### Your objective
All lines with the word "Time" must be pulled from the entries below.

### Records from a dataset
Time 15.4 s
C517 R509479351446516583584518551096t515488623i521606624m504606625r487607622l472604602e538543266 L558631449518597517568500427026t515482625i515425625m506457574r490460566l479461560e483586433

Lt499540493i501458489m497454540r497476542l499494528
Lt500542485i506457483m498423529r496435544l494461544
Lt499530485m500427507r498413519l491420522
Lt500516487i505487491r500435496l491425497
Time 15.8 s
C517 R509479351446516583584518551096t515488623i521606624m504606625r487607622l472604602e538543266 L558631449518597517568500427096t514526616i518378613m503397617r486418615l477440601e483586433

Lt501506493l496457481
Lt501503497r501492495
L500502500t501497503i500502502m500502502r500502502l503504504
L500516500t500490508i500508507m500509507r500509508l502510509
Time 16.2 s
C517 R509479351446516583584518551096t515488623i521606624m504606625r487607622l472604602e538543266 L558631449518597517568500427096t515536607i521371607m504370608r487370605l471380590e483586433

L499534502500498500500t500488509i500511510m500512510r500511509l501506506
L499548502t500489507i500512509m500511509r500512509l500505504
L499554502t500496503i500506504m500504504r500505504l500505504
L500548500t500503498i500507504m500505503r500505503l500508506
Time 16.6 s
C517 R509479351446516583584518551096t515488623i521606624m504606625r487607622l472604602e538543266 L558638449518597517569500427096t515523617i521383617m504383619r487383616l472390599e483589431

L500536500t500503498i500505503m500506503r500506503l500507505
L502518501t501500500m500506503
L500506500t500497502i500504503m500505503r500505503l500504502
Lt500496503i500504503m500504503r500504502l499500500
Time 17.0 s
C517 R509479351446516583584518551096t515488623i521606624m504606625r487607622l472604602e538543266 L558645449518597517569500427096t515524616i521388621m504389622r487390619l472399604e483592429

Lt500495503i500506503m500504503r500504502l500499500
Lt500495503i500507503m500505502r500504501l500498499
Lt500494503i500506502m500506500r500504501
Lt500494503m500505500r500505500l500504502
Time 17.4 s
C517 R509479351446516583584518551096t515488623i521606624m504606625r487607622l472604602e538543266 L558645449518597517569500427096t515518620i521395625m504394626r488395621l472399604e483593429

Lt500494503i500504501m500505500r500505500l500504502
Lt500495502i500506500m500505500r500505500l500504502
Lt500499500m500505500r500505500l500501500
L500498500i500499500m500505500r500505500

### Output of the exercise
Time 15.4 s
Time 15.8 s
Time 16.2 s
Time 16.6 s
Time 17.0 s
Time 17.4 s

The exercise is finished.